Obstacle detection is an active research area for its applicability to autonomous driving or navigation. The objectives are to accurately detect obstacles within the FOV of sensors mounted on robots, measure the obstacle states (i.e., static or dynamic, obstacle dimensions, and the velocities of dynamic obstacles), and predict their future locations to plan for collision-free navigation. An obstacle is nothing but any object that can obstruct the motion of a mobile robot, including an Autonomous Ground Vehicle (AGV) or an Unmanned Aerial Vehicle (UAV). Therefore, an obstacle can be static or dynamic based on its motion. It can have any shape and size, and a dynamic obstacle can also change shape and size dynamically. These characteristics make the task of detecting multiple obstacle and tracking them in a cluttered environment even more complex. A mobile robot may very often requires understanding and tracking of multiple dynamic obstacles and responding quickly to avoid any probable collision. Therefore, the entire process must be onboard to avoid any communication delays. The obstacle detection and processing should also be accurate and less computation-intensive for real-time onboard execution. However, existing approaches are still not adequate for handling all the characteristics that an obstacle may have.

As with obstacle detection, visual object tracking (VOT) is a similar type of research topic in computer vision. The basic aim of VOT is to track one or more given objects of interest in a given video sequence. The concept of obstacle tracking is a little different from conventional VOT. Let us understand the differences with an example. In Figure 1, three snapshots (non-consecutive) are taken from the PTB data set [1]. The results of the object tracking are shown in Figure 1a–c, where the object of interest is a toy bear and the detected portions of the bear are marked by red bounding boxes. In Figure 1a, the bear is detected. In Figure 1b, the lower portion of the bear is occluded by a box, and hence only the upper portion of the bear is detected, while in Figure 1c, the major portion (face) of the bear is occluded, and therefore VOT failed to detect the object. As we mentioned earlier, obstacle detection means detecting any object that is in front of the capturing device and may obstruct the motion of the robot. Therefore, in obstacle detection, the main target is to detect all the objects. There is no specific object of interest; rather, all objects are objects of interest. Figure 1d–f depicts the possible outputs of an obstacle detection method. In Figure 1d, two obstacles, the bear and the lady, are detected and marked in red and yellow boxes. Figure 1e,f shows three obstacles in red, yellow, and green boxes. These contextual differences limit the usage of VOT directly for obstacle detection and tracking in a robotic environment for navigation purposes.

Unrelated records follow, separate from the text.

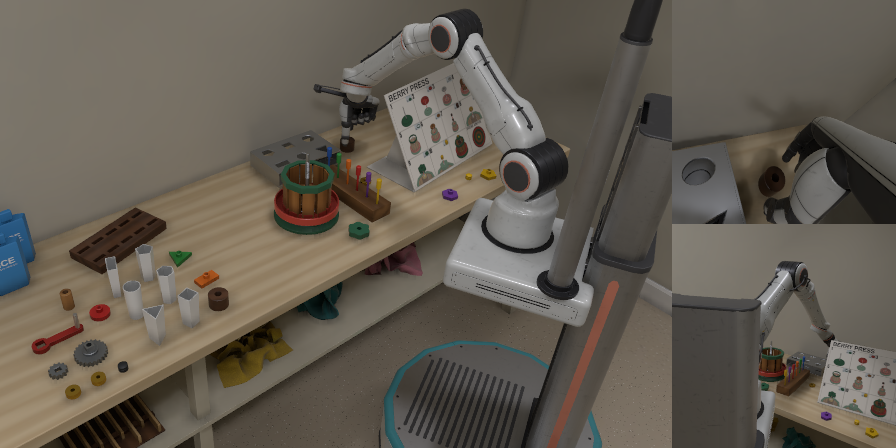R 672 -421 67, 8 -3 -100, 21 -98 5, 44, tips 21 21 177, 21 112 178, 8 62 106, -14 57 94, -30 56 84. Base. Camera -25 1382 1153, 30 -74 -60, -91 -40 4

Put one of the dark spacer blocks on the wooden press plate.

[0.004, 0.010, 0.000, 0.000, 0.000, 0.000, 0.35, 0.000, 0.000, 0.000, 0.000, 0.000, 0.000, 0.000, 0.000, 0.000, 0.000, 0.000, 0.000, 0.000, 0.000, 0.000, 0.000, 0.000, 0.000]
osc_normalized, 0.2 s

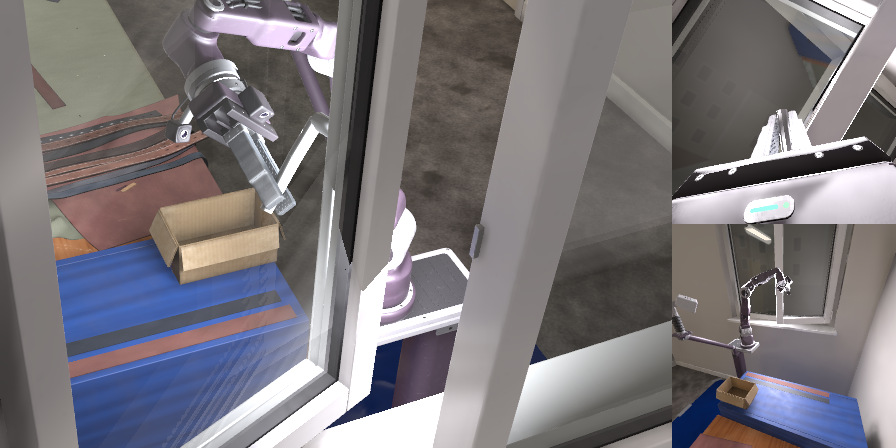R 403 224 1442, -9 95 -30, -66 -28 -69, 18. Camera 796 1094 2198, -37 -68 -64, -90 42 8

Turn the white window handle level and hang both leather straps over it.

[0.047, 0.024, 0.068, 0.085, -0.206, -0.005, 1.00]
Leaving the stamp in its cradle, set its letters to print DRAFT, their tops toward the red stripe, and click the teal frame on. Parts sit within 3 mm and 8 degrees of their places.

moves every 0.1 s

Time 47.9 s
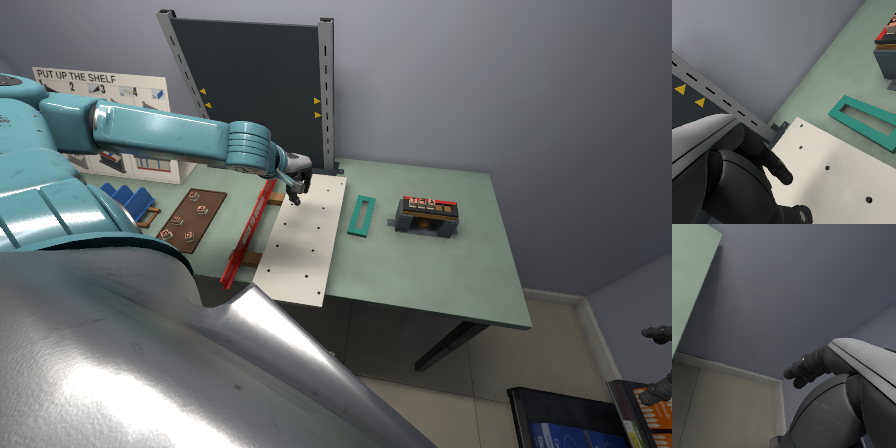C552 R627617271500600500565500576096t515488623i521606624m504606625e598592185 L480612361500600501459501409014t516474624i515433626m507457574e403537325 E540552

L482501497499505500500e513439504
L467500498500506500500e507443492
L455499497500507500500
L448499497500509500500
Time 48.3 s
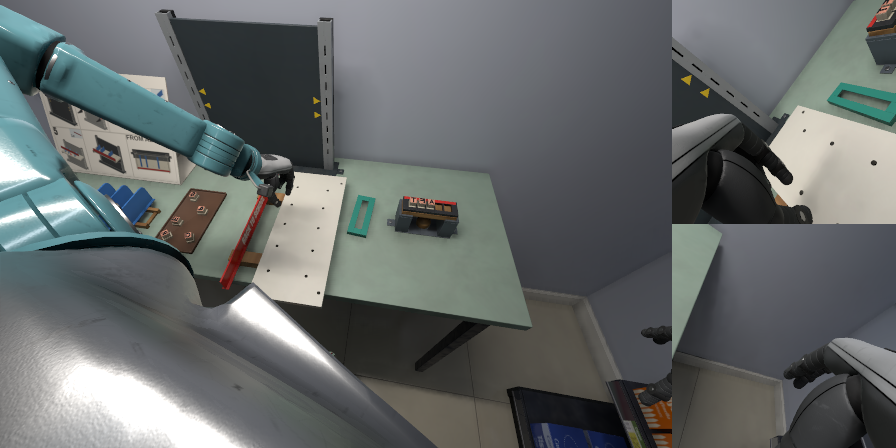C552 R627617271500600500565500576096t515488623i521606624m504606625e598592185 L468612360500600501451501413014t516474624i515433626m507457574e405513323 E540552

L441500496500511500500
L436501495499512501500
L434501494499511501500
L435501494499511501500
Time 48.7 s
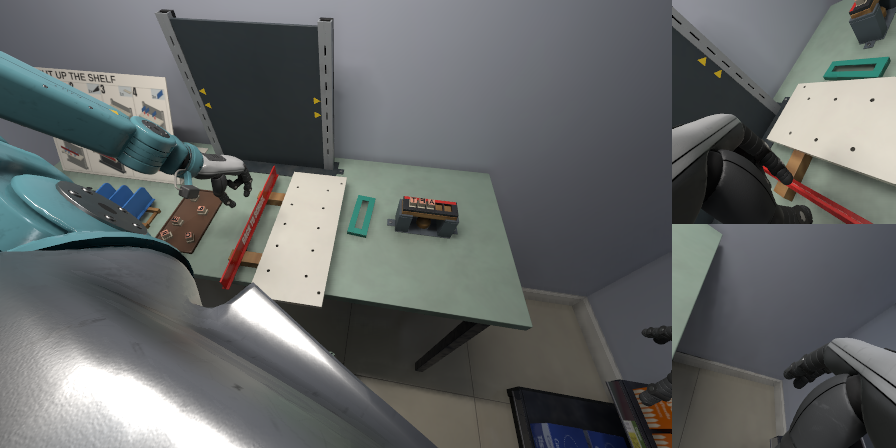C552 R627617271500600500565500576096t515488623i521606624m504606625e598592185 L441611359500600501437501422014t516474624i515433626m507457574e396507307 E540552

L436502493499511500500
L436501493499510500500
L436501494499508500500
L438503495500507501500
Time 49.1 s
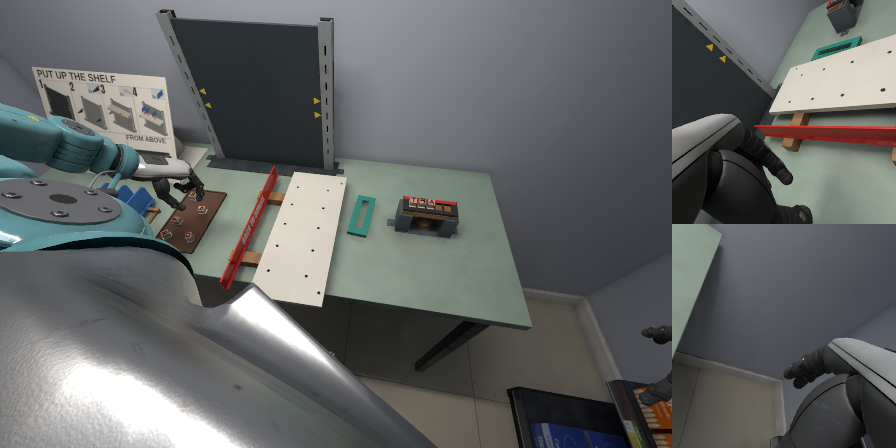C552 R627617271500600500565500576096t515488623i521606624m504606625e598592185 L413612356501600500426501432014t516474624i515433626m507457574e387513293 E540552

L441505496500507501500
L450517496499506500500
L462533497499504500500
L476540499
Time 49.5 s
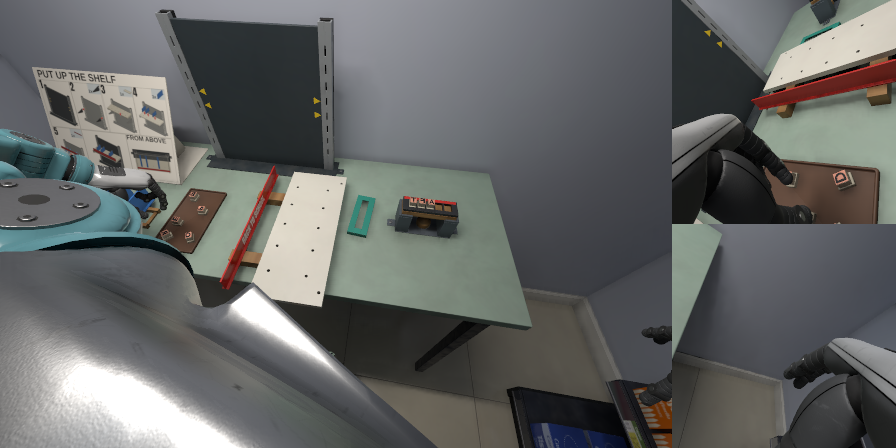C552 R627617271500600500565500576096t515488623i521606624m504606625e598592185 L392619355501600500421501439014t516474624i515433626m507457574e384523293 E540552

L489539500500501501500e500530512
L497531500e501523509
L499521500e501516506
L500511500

The rest of this article is organized as follows. In Section 2, we discuss the existing obstacle detection and tracking systems and their limitations. We also highlight our present work in this section. The architecture of the proposed system and our contributions are described in Section 3. A series of evaluations and real-world tests is presented in Section 4. Finally, the conclusions are drawn in Section 5.

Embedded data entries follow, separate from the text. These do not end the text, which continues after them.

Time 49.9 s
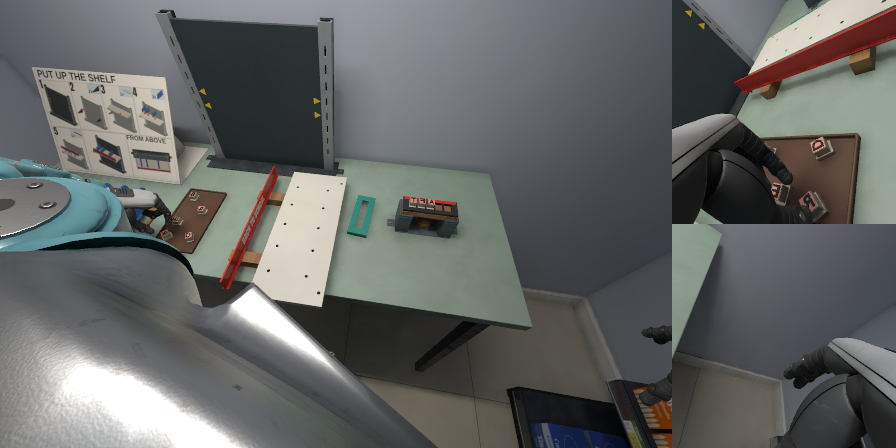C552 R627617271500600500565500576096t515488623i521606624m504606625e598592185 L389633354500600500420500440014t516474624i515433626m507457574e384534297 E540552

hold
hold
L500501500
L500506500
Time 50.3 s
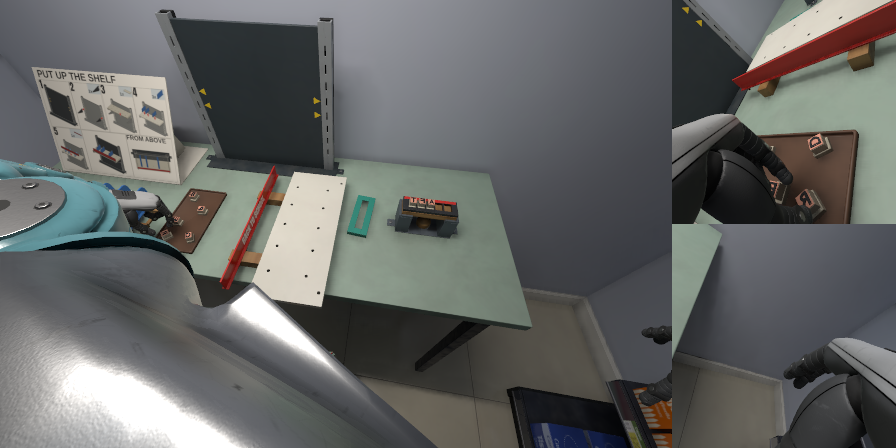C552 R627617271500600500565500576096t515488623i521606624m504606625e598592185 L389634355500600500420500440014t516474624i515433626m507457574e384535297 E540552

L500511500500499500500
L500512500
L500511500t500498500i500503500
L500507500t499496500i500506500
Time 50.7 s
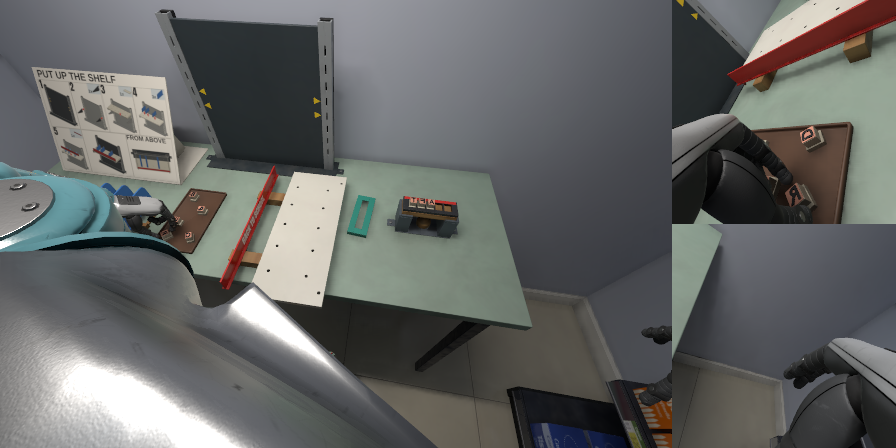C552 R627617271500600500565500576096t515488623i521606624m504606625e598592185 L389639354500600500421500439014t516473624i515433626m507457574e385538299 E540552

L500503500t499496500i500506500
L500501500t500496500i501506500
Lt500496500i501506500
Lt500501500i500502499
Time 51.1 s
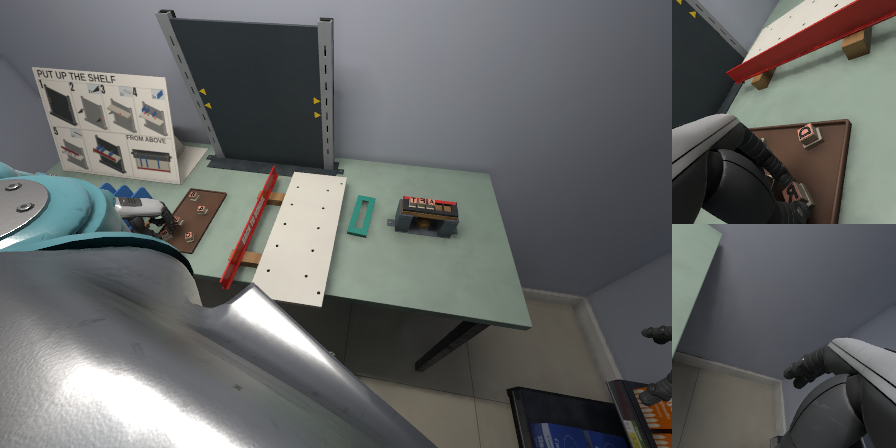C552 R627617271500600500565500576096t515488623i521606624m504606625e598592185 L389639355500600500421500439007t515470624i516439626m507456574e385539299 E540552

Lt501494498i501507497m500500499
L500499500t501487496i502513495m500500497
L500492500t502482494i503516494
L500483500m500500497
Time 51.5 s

2. Literature Survey and Motivation of the Work

Existing approaches use both active and passive sensors. Active sensors such as ultrasonic ones are widely used for dynamic obstacle detection, but such sensors have their limitations [2,3], and we restricted our discussion to vision sensors.

In obstacle detection, researchers widely use stereo cameras to calculate the distance of obstacles through disparity measurements from image pairs. Researchers have provided an intense focus on disparity processing on AGV for obstacle detection. Labayrade et al. [4,5] first introduced u-disparity and v-disparity image formation from a stereo disparity and explained their properties for object identification after ground plane segmentation. The work focuses on detecting obstacles that stand on the ground plane, such as other vehicles, trees, and pedestrians. Helen et al. [6] presented a low-latency obstacle avoidance system that uses u-disparity for fast obstacle detection in cluttered environments. Still, dynamic obstacles were kept out of the scope. Kormann et al. [7] showed improved road segmentation with a spline road model and obstacle detection from uv-disparity. Adrian et al. [8] showed multiple representations of the disparity image and uv

θ

-disparity to achieve obstacle detection. Song et al. [9] presented obstacle detection using a considerate uv-disparity that uses a refined v-disparity for accurate road segmentation. These approaches are equally applicable in a system that helps visually impaired persons [10] because of the similarities in the motion characteristics between humans and AGVs. Therefore, they are limited to AGV-type motion.

Huang et al. [11] presented an obstacle detection system for indoors using Microsoft Kinect [12] that first denoises the depth image using a morphological operation and afterward segments the ground using a v-depth map. The system considers all leftover regions as obstacles after ground segmentation. The region-growing algorithm tracks dynamic obstacles on subsequent frames. The system limits indoor UGV-type motion and requires high computations for denoising and region-growing operations. Lately, low-cost RGB-D cameras (e.g., RealSense D400 [13]) have gained popularity due to technological advancements in terms of indoor and outdoor capabilities, weight reduction, and form factor. These small, lightweight cameras are perfect for fitting on Micro Aerial Vehicles (MAVs). Therefore, researchers focus on detecting objects and obstacles with RGB-D cameras.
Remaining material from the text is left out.